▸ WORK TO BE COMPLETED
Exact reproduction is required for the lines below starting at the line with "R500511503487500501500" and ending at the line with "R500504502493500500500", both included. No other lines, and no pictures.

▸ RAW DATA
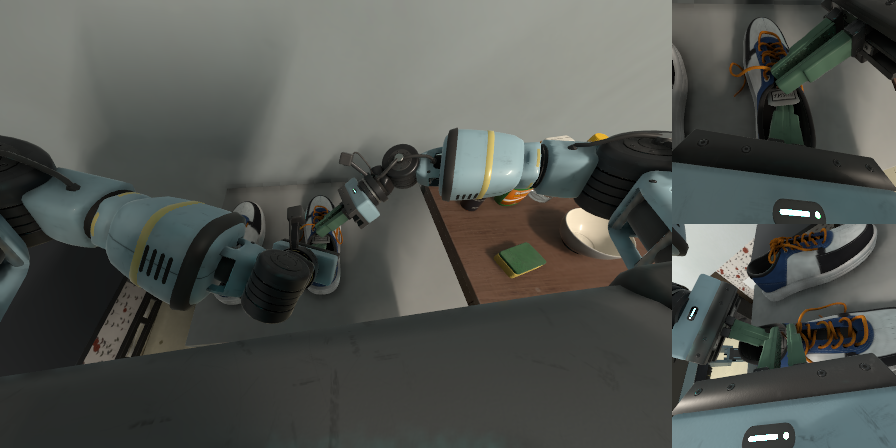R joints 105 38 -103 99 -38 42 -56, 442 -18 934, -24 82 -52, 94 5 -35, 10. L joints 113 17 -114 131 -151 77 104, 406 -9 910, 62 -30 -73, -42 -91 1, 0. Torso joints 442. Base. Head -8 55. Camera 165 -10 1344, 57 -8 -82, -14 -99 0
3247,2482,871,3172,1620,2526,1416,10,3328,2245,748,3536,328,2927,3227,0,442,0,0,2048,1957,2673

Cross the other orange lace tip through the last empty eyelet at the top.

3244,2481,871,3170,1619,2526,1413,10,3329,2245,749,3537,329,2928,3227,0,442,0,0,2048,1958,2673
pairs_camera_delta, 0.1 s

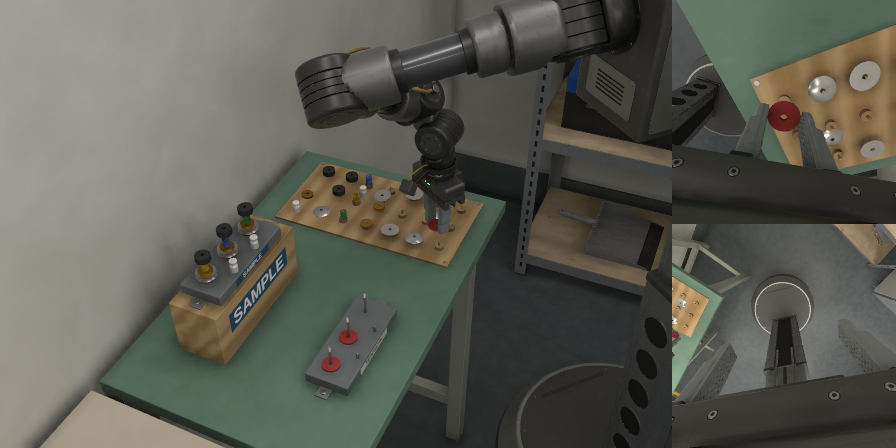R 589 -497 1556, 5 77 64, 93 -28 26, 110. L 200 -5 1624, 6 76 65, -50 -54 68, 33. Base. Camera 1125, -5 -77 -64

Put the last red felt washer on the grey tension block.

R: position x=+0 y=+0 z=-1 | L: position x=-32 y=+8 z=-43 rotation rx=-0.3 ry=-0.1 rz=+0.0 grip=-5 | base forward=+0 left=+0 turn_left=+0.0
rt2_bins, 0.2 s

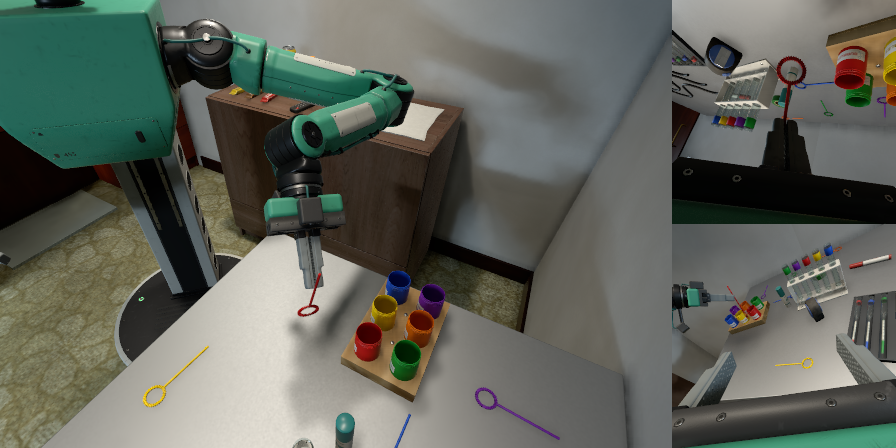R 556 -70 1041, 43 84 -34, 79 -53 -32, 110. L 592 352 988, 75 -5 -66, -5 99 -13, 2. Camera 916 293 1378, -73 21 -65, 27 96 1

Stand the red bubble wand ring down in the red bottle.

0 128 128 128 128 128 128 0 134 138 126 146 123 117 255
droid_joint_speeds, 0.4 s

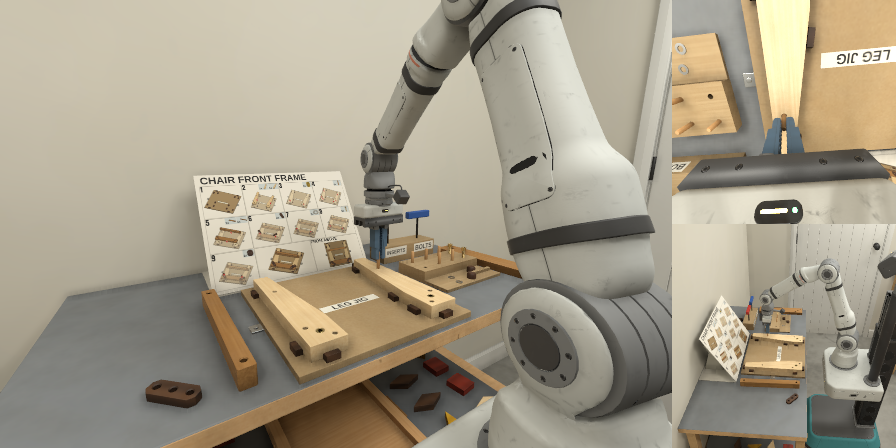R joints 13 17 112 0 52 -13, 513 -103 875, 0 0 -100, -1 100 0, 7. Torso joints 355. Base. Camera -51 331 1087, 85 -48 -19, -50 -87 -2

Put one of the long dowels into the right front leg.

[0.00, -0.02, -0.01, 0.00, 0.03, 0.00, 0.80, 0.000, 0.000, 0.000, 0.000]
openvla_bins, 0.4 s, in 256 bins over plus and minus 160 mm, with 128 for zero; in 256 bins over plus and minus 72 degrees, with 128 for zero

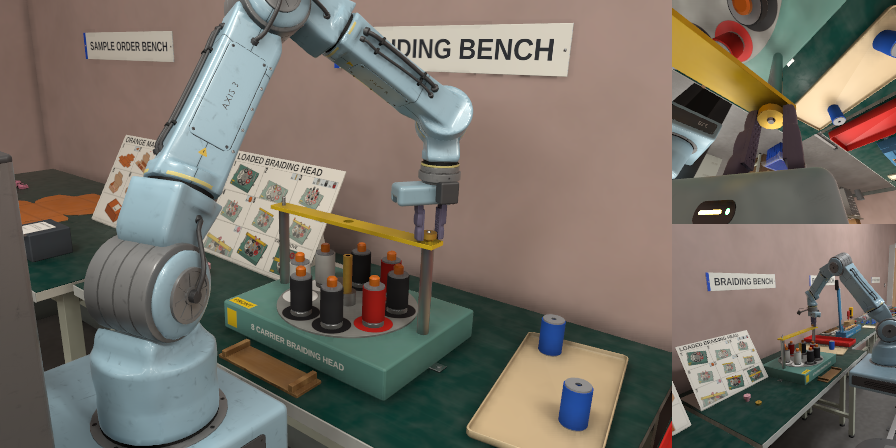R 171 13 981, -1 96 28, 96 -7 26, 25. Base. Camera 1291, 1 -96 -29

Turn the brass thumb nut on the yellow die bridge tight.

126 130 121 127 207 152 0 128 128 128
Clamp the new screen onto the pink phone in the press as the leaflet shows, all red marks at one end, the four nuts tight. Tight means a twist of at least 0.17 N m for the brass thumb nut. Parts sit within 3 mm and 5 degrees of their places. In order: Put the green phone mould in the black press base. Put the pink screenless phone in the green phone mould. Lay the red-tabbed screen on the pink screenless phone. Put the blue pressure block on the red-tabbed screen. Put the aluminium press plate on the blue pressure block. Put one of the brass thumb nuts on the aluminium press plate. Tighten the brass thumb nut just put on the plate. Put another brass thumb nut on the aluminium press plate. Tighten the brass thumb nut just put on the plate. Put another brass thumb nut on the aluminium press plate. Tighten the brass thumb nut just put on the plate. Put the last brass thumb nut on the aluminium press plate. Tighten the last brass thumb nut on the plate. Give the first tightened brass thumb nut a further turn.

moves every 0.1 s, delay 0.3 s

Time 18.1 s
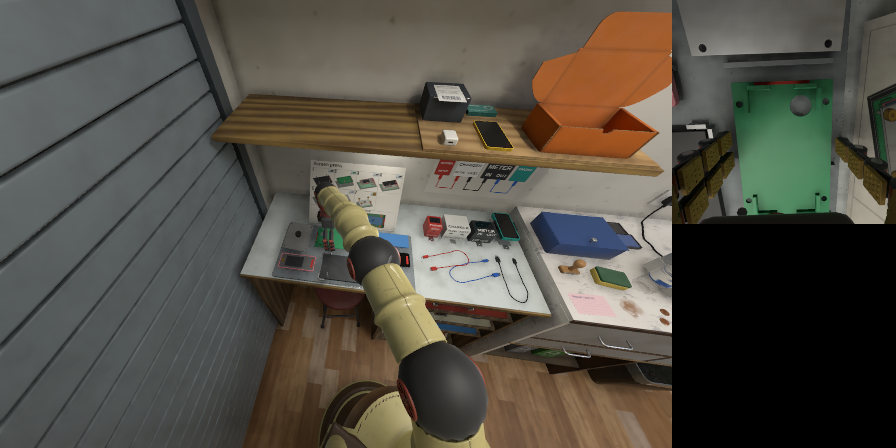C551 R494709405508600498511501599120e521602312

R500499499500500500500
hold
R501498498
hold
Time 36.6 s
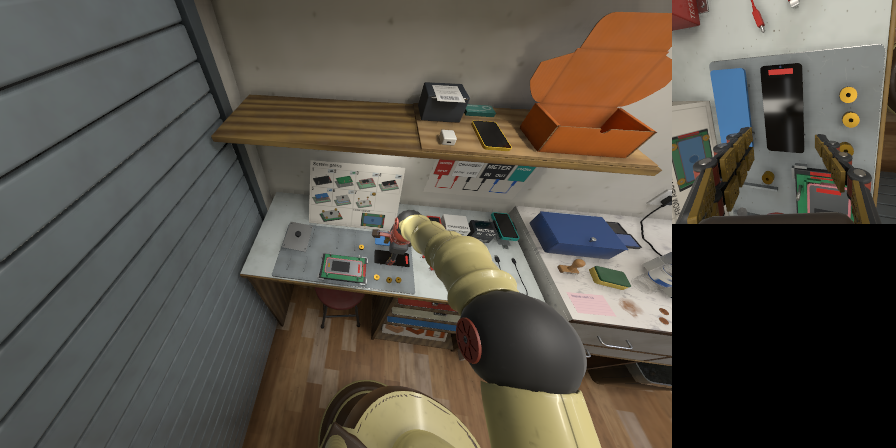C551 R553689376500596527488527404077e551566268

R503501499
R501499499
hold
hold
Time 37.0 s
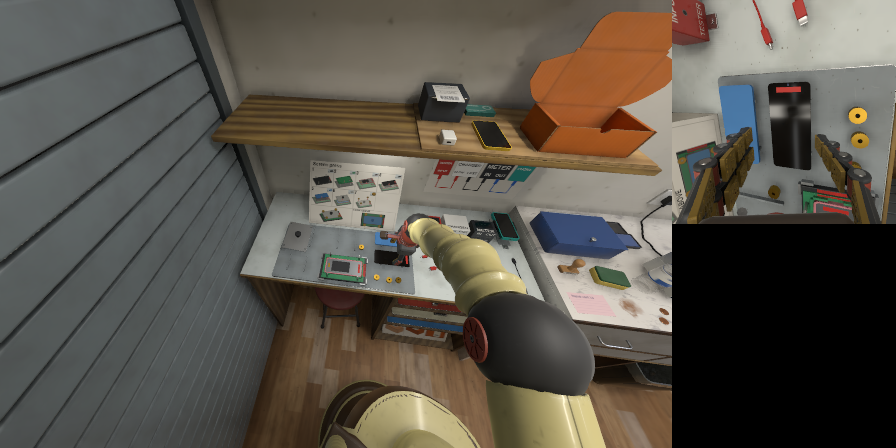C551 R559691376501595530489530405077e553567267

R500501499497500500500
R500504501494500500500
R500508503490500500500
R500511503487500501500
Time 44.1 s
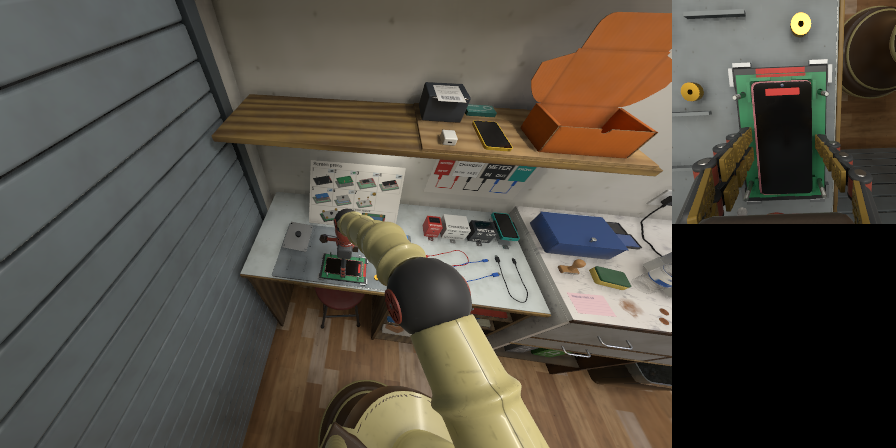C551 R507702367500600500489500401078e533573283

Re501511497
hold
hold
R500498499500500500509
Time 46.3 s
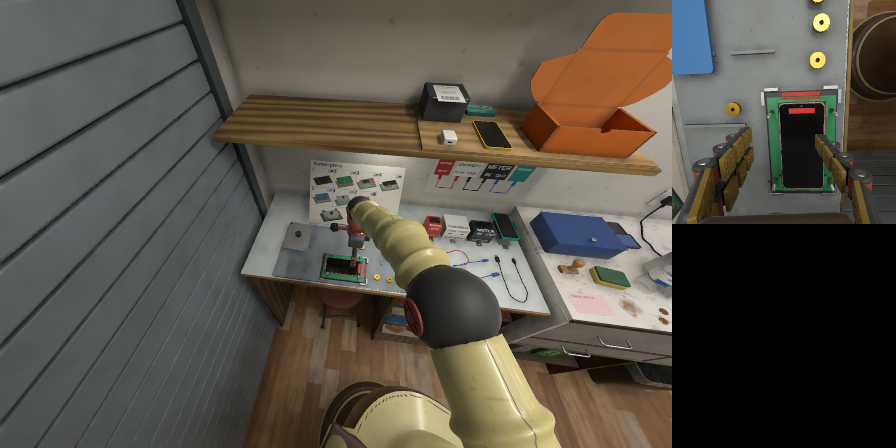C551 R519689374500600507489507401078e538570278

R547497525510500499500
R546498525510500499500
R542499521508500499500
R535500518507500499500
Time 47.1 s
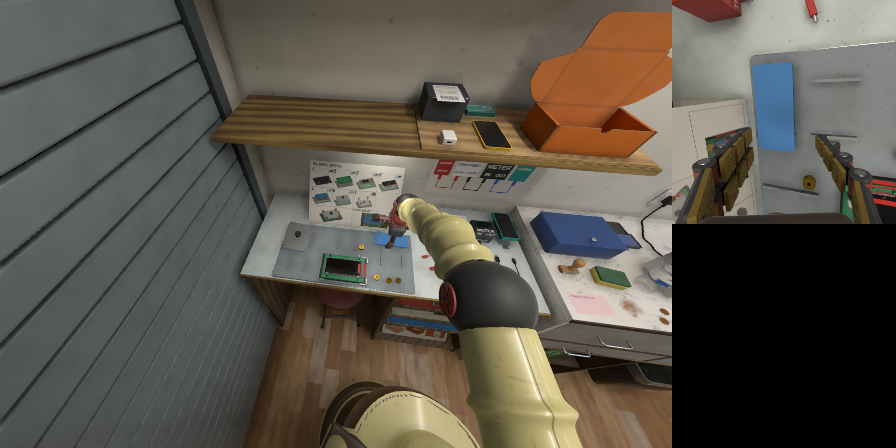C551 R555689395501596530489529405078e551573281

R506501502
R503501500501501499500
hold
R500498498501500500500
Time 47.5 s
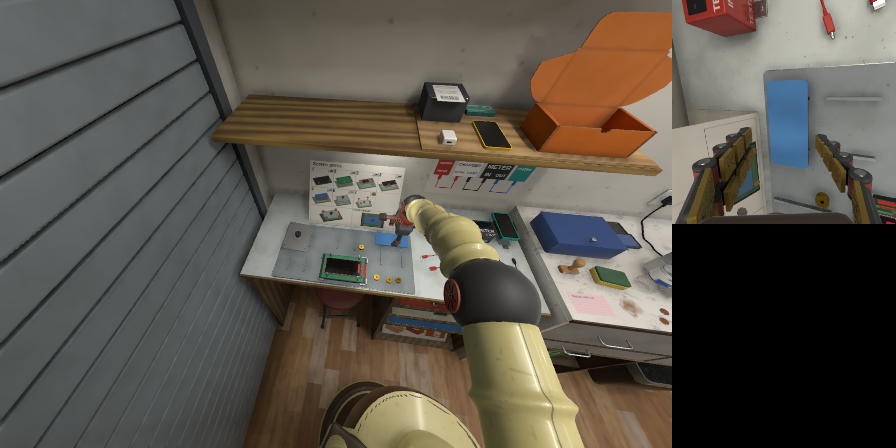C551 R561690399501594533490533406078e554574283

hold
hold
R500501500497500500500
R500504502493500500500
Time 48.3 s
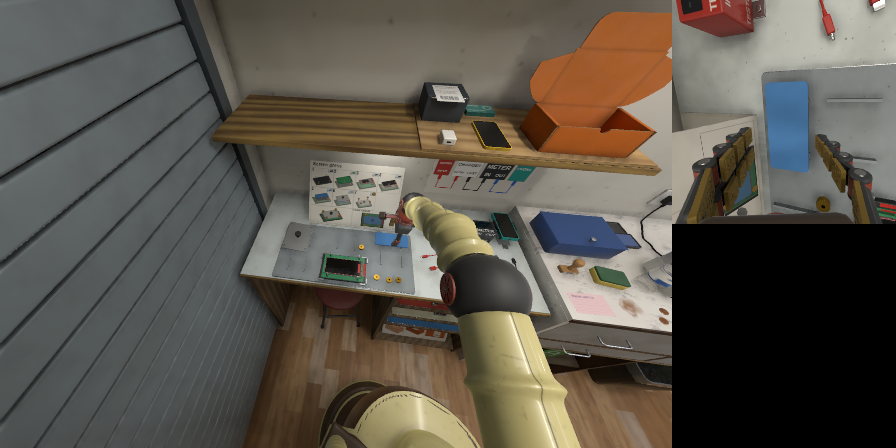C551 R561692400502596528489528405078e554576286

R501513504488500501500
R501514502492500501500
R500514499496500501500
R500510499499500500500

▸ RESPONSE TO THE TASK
R500511503487500501500
Time 44.1 s
C551 R507702367500600500489500401078e533573283

Re501511497
hold
hold
R500498499500500500509
Time 46.3 s
C551 R519689374500600507489507401078e538570278

R547497525510500499500
R546498525510500499500
R542499521508500499500
R535500518507500499500
Time 47.1 s
C551 R555689395501596530489529405078e551573281

R506501502
R503501500501501499500
hold
R500498498501500500500
Time 47.5 s
C551 R561690399501594533490533406078e554574283

hold
hold
R500501500497500500500
R500504502493500500500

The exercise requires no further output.